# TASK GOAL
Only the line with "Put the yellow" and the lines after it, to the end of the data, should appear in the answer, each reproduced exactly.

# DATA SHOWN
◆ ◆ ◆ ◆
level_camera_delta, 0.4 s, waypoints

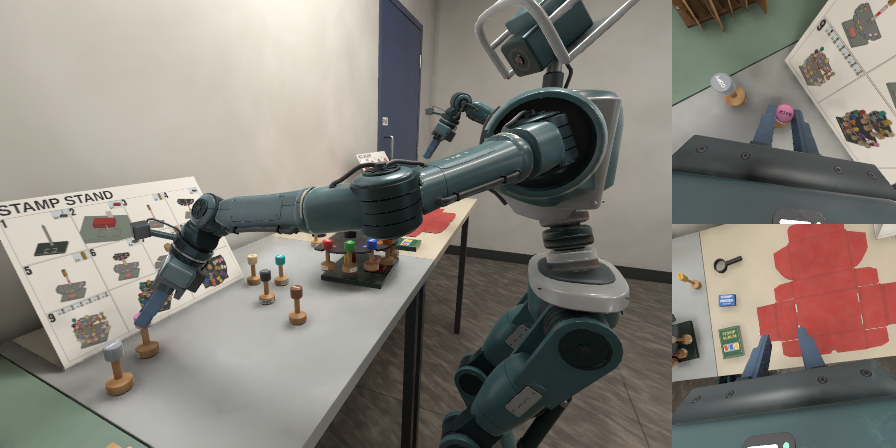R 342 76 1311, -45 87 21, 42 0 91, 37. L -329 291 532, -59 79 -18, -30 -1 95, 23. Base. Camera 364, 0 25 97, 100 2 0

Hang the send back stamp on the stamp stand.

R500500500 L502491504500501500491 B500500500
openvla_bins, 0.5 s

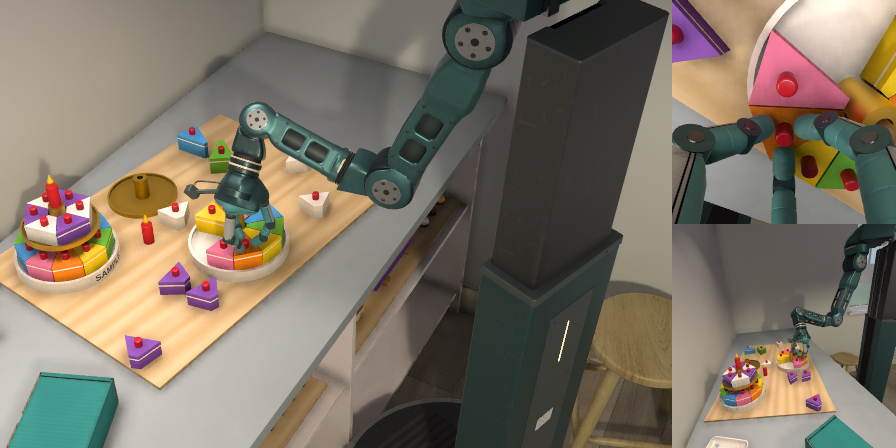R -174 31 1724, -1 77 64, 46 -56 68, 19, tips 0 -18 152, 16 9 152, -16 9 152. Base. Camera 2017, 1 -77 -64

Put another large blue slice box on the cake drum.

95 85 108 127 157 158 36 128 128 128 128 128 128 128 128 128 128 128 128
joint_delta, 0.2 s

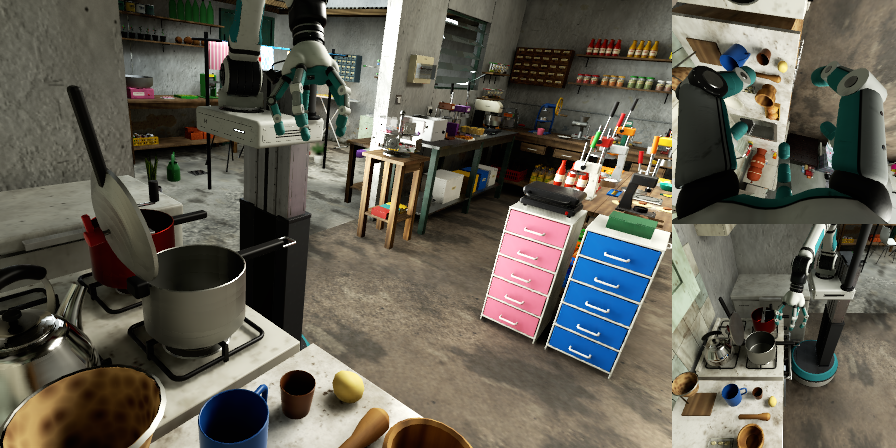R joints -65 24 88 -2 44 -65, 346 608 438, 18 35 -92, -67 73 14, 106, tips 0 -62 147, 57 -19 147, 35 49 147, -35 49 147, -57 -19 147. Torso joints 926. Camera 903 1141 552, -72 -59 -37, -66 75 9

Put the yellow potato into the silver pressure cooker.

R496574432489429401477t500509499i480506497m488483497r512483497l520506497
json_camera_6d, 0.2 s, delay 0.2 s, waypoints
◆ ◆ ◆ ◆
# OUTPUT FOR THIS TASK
Put the yellow potato into the silver pressure cooker.

R496574432489429401477t500509499i480506497m488483497r512483497l520506497
json_camera_6d, 0.2 s, delay 0.2 s, waypoints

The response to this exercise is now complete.